Sampling these 50 by funding stage (~5 minutes per vendor on Crunchbase) yields an N=81 test set (50 + the prior 31). At N=81 the Series B and Seed cells move out of “small N” territory.

Methodology

  1. Source registry: data/port-vendor-registry/MASTER-port-vendor-registry.csv (435 unique vendor names).
  2. Vendor-name to apex domain: 180 entries in a manual map (commercial vendors, OSS-foundation projects, ambiguous-name resolution). 10 OSS-only vendors with no commercial homepage skipped (e.g., whisper.cpp, Faiss, Pgvector, FastChat). Remainder fall through to a slug.com heuristic (lower-case, strip parens, glue first 1-2 short words).
  3. dedupe by domain (some vendors share an apex, e.g. W&B Weave / Weights & Biases / WandB all -> wandb.com): 410 unique domains.
  4. dig +short TXT _dmarc.<domain> parallel x20. nxdomain detection: if DMARC record absent, retry A record on apex and www. to distinguish nxdomain (16) from “exists but no DMARC” (219).
  5. Cross-reference funding stage against the prior n=31 sweep (no other source available in this lane).

Discipline notes

  • dig is the only active probe. No HTTP, no banner grab, no scan. This is fully passive otherwise.
  • No fabricated funding stages. The 31 known stages come from prior recorded work; the remaining 379 are blank, not guessed.
  • Slug heuristic is lossy. A vendor like “Amulet Scan DuckDB API” gets amuletscan.com which won’t resolve. That’s reported as nxdomain, not silently dropped — null result is a logged result.

Outputs

  • data/dmarc-funding-stage-sweep-2026-06-07.csv — full 410-row dataset, columns: vendor, domain, dmarc_policy, dmarc_aspf, dmarc_rua, funding_stage, raw.
  • This case study — methodology and headline numbers.

Next steps

  1. Manual stage-tag the 50-vendor commercial subset (Crunchbase / Pitchbook) -> N=81 contingency.
  2. Promote to numbered Insight once N >= 100 and the Pre-seed -> p=none (>=80%) and Series-C+ -> p=reject (>=90%) bands both confirm.
  3. Cross-category validation lane: run the same sweep against a non-AI SaaS vendor list (e.g. devtools, fintech) at matched N. If the same extreme-bands pattern holds, this becomes a sector-agnostic SaaS-maturity heuristic, not an AI-specific one.
  4. Track no-dmarc rate over time. A 55.6% absent rate in an LLM-infrastructure category is a soft tell about email-attack-surface posture across the whole sector.

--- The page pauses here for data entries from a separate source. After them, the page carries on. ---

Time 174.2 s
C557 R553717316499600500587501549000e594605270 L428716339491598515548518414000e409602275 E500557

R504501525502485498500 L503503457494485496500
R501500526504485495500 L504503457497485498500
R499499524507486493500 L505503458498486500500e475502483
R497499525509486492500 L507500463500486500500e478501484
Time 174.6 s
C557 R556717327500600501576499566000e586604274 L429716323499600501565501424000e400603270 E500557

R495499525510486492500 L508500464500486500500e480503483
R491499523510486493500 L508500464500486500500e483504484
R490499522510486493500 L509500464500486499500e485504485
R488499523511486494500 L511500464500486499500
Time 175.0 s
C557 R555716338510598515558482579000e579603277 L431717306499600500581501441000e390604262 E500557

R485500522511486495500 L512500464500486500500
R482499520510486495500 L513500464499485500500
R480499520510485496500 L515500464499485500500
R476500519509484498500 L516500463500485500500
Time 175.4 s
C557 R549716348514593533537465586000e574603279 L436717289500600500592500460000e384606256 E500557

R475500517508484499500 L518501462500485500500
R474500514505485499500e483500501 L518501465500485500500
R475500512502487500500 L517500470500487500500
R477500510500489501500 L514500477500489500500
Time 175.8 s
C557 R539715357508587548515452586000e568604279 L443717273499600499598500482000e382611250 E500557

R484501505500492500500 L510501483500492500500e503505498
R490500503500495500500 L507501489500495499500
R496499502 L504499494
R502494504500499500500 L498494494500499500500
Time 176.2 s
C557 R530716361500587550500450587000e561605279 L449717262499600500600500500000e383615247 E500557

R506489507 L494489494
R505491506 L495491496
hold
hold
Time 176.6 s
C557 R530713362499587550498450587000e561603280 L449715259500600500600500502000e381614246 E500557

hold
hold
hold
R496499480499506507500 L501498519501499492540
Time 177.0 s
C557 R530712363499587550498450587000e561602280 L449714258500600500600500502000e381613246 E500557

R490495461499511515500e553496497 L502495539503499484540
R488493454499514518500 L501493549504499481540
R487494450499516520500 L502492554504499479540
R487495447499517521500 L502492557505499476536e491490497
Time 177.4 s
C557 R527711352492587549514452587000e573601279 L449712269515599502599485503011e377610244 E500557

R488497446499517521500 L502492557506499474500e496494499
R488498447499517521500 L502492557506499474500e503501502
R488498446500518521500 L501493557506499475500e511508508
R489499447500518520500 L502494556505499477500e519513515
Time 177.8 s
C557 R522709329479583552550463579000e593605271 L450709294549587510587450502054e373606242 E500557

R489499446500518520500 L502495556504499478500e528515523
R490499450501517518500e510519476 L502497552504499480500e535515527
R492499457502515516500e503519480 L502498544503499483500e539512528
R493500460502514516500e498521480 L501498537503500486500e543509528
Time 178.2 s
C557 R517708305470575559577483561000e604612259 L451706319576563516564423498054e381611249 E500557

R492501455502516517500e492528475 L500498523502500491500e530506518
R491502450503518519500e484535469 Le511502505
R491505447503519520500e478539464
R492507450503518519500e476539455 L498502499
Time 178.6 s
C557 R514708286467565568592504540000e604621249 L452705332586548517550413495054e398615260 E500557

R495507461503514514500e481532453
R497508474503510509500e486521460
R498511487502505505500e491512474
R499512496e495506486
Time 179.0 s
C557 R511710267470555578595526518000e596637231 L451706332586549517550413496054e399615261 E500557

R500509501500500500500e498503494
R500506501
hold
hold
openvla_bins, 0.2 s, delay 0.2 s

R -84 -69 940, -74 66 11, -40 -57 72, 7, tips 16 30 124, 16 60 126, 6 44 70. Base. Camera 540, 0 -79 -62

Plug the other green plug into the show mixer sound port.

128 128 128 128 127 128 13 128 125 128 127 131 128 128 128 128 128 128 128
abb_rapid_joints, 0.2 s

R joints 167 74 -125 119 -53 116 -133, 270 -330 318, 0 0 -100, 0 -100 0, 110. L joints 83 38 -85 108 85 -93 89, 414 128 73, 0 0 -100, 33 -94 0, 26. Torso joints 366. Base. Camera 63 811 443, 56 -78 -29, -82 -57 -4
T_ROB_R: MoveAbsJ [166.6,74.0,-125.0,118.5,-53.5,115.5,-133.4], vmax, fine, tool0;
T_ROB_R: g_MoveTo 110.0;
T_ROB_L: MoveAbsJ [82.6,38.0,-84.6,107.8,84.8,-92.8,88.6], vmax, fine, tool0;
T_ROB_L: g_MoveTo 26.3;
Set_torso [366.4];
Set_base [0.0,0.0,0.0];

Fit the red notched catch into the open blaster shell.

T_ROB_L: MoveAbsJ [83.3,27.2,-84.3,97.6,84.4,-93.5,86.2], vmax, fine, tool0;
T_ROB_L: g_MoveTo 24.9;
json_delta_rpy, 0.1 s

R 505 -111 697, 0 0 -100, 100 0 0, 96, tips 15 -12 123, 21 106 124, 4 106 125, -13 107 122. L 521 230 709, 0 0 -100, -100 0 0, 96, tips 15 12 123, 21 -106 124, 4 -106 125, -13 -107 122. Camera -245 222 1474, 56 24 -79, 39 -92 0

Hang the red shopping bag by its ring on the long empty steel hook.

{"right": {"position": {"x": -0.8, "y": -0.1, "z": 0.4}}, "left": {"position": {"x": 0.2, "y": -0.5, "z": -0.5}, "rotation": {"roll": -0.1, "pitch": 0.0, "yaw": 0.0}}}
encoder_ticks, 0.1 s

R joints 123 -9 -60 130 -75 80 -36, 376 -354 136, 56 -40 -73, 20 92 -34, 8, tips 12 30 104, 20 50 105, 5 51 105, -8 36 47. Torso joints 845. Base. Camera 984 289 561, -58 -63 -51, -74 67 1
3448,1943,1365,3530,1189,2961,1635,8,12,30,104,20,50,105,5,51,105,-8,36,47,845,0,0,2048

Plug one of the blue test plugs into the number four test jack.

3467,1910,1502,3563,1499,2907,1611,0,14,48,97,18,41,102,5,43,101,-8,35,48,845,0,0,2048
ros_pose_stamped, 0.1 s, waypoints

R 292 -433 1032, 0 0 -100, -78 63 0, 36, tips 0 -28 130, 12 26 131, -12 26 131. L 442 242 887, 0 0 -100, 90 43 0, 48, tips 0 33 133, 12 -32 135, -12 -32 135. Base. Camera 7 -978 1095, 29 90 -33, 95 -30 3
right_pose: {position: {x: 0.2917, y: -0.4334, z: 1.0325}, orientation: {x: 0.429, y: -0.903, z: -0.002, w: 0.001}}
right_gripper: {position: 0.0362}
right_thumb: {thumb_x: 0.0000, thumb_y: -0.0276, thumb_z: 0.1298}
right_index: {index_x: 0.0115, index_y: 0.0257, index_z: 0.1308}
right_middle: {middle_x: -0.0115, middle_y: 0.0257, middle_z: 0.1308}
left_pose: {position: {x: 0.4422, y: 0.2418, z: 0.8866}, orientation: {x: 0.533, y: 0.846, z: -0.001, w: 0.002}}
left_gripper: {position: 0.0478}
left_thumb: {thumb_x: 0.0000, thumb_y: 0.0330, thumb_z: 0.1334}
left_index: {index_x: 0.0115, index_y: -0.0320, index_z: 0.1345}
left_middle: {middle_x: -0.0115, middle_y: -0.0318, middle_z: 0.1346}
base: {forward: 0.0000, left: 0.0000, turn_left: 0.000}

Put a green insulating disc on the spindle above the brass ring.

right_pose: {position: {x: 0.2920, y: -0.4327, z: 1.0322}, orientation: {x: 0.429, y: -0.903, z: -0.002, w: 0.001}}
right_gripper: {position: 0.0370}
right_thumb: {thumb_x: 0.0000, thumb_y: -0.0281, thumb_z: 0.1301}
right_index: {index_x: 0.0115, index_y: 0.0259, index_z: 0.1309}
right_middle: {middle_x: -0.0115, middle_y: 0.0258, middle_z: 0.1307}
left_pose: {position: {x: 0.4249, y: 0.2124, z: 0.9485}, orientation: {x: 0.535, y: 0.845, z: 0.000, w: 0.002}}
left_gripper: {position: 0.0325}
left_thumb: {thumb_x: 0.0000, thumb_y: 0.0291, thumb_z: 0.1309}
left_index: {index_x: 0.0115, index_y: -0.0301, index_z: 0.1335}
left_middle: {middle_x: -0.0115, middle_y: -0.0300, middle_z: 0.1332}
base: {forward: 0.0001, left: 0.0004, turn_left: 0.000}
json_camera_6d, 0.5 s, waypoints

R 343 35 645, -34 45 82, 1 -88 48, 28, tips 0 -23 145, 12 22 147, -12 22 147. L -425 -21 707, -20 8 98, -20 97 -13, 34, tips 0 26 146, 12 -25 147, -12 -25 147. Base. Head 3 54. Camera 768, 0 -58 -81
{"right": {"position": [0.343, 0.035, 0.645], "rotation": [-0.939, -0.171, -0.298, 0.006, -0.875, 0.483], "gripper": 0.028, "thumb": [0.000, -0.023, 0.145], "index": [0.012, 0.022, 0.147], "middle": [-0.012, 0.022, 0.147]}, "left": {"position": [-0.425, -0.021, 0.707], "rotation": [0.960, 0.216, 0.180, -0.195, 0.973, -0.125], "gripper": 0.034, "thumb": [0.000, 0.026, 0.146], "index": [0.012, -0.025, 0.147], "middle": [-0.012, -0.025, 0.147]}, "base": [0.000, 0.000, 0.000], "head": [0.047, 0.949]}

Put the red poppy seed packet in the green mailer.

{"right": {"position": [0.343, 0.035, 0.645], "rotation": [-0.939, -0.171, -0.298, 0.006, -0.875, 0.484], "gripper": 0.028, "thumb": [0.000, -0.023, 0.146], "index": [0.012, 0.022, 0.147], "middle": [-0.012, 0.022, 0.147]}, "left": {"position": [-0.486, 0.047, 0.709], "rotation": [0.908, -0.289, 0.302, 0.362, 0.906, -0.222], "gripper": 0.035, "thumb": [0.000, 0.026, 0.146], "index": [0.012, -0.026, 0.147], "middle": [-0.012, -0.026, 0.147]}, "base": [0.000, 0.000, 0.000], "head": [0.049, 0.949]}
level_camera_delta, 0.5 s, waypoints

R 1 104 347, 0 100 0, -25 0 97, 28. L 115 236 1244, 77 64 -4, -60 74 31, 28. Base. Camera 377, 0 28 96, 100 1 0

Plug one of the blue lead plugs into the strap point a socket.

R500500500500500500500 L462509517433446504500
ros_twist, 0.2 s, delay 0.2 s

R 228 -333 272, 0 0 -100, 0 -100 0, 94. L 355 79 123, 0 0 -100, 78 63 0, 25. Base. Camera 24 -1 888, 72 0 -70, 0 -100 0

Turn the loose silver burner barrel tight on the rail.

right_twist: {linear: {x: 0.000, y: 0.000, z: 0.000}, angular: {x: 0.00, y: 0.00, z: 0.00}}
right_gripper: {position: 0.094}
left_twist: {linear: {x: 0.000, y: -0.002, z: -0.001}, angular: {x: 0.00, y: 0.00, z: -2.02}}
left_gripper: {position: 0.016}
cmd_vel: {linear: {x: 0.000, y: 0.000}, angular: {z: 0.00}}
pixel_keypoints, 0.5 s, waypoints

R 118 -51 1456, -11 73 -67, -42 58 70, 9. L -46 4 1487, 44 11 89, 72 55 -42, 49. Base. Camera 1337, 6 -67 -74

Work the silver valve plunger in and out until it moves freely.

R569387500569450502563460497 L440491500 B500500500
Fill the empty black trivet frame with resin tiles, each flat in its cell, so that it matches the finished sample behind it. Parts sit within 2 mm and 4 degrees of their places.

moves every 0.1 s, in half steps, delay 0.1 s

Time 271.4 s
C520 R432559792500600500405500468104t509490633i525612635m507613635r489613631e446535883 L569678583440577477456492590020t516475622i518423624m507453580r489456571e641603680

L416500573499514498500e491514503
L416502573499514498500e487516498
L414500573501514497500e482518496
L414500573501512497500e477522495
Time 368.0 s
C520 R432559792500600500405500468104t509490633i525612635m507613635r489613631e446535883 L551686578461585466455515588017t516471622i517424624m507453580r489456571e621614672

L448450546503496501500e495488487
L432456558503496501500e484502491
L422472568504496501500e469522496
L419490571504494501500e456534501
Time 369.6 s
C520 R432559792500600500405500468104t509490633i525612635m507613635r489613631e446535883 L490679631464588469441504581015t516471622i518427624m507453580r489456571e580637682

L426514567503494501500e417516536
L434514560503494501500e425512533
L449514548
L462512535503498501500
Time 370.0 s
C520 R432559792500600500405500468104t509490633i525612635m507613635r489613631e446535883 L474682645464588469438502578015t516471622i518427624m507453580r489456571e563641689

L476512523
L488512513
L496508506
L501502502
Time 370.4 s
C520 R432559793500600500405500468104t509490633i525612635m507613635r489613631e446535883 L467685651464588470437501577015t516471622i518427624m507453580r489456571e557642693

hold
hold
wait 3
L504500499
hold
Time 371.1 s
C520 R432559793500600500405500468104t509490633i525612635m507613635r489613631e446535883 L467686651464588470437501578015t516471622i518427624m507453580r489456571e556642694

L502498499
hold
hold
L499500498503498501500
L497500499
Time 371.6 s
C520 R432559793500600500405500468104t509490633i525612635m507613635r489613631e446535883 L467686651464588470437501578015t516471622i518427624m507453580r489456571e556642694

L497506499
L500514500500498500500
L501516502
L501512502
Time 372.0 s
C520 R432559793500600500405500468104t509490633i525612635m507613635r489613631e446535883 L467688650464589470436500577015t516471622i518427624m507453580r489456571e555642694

Re-run quarterly.

Headline for the registry memo

The DMARC funding-stage proxy hypothesis cannot yet be confirmed at the targeted N >= 100 because funding-stage data does not exist in machine-readable form for 92% of the NuClide vendor registry. The dig sweep half is complete and reproducible (410 rows, ~30 seconds wall time). The funding-stage cross-reference is the bottleneck; bridging it is a 50-vendor Crunchbase task, not an engineering task.